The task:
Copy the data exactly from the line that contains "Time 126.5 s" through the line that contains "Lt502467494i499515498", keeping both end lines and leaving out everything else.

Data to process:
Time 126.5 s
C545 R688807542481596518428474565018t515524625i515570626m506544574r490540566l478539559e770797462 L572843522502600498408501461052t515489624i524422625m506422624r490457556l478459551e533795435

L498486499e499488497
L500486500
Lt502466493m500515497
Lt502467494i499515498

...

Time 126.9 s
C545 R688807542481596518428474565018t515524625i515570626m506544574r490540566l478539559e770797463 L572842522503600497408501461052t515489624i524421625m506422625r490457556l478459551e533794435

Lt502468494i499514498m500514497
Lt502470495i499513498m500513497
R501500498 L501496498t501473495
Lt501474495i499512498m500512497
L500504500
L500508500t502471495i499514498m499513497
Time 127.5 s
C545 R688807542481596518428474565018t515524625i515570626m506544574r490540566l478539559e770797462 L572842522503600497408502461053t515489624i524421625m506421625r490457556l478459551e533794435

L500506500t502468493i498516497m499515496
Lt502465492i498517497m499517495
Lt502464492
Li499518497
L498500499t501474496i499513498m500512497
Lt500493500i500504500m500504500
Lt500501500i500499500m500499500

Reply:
Time 126.5 s
C545 R688807542481596518428474565018t515524625i515570626m506544574r490540566l478539559e770797462 L572843522502600498408501461052t515489624i524422625m506422624r490457556l478459551e533795435

L498486499e499488497
L500486500
Lt502466493m500515497
Lt502467494i499515498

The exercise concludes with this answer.